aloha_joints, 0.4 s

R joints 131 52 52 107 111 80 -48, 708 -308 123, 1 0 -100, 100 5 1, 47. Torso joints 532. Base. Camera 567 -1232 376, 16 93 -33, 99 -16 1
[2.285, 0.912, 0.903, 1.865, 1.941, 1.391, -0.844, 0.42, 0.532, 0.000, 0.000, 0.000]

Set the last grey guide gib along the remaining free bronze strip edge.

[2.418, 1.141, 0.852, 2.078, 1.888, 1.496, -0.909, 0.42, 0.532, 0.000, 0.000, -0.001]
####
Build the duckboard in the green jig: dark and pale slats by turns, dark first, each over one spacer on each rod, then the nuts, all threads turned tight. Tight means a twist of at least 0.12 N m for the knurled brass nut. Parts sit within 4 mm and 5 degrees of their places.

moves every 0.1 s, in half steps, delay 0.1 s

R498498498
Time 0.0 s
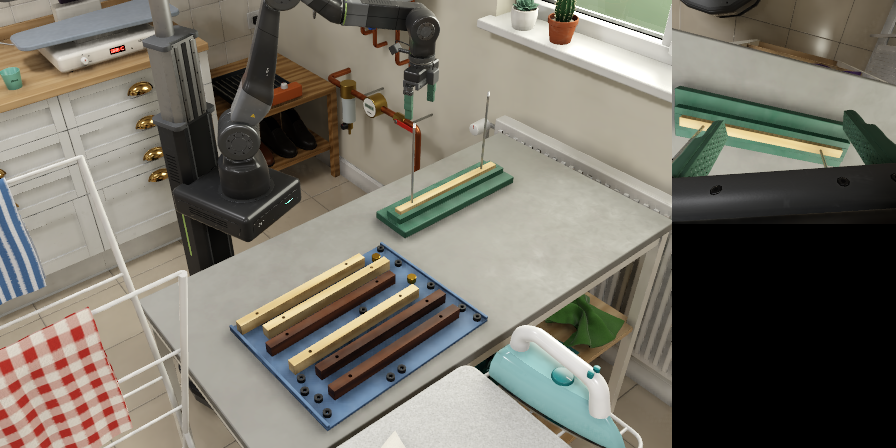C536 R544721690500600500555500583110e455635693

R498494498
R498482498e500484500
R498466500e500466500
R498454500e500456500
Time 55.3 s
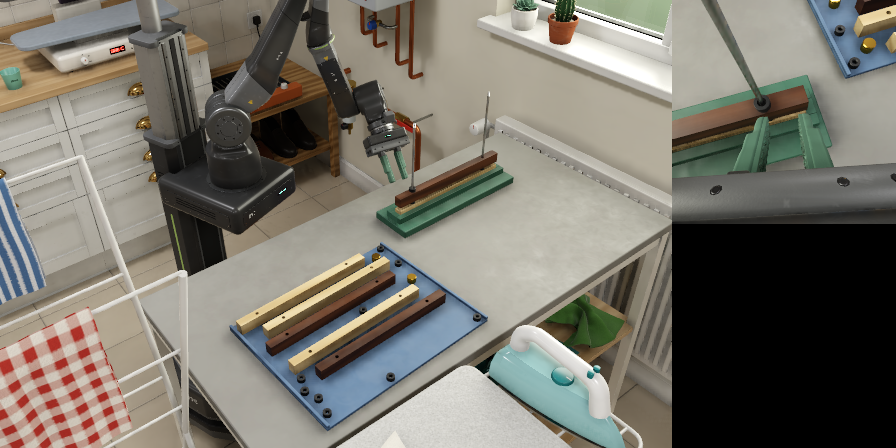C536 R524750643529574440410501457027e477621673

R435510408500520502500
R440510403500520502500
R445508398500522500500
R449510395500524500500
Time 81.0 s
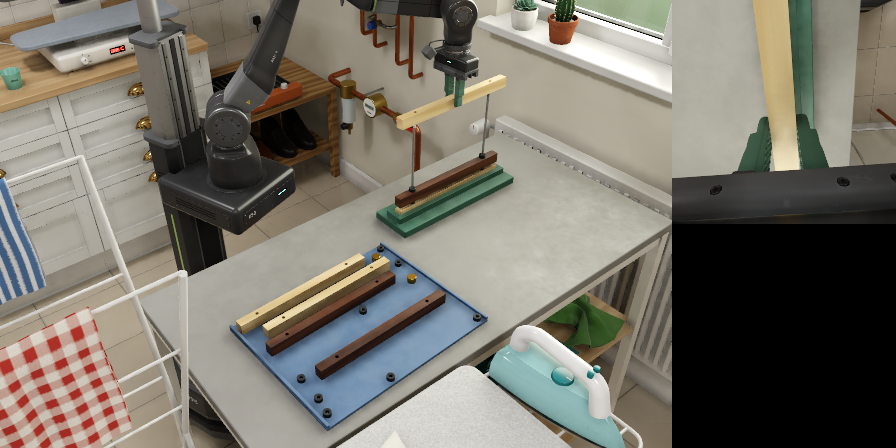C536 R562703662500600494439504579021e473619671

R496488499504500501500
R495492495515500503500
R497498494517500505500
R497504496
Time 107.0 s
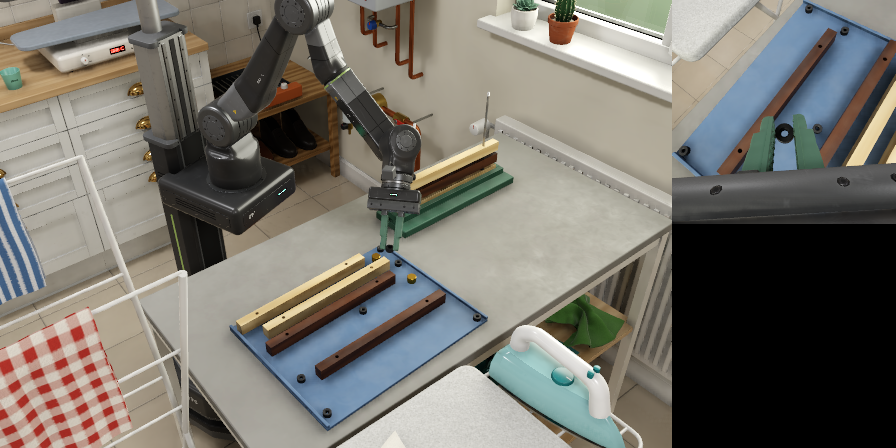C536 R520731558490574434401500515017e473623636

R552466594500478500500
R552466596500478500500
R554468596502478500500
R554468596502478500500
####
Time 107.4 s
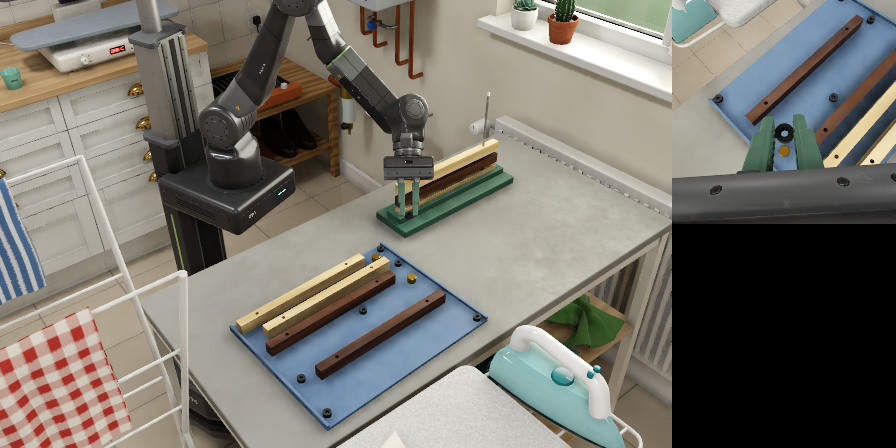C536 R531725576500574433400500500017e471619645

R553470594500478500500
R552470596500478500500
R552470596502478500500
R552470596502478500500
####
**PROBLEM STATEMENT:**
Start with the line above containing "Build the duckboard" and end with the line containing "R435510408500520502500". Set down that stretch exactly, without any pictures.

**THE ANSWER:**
Build the duckboard in the green jig: dark and pale slats by turns, dark first, each over one spacer on each rod, then the nuts, all threads turned tight. Tight means a twist of at least 0.12 N m for the knurled brass nut. Parts sit within 4 mm and 5 degrees of their places.

moves every 0.1 s, in half steps, delay 0.1 s

R498498498
Time 0.0 s
C536 R544721690500600500555500583110e455635693

R498494498
R498482498e500484500
R498466500e500466500
R498454500e500456500
Time 55.3 s
C536 R524750643529574440410501457027e477621673

R435510408500520502500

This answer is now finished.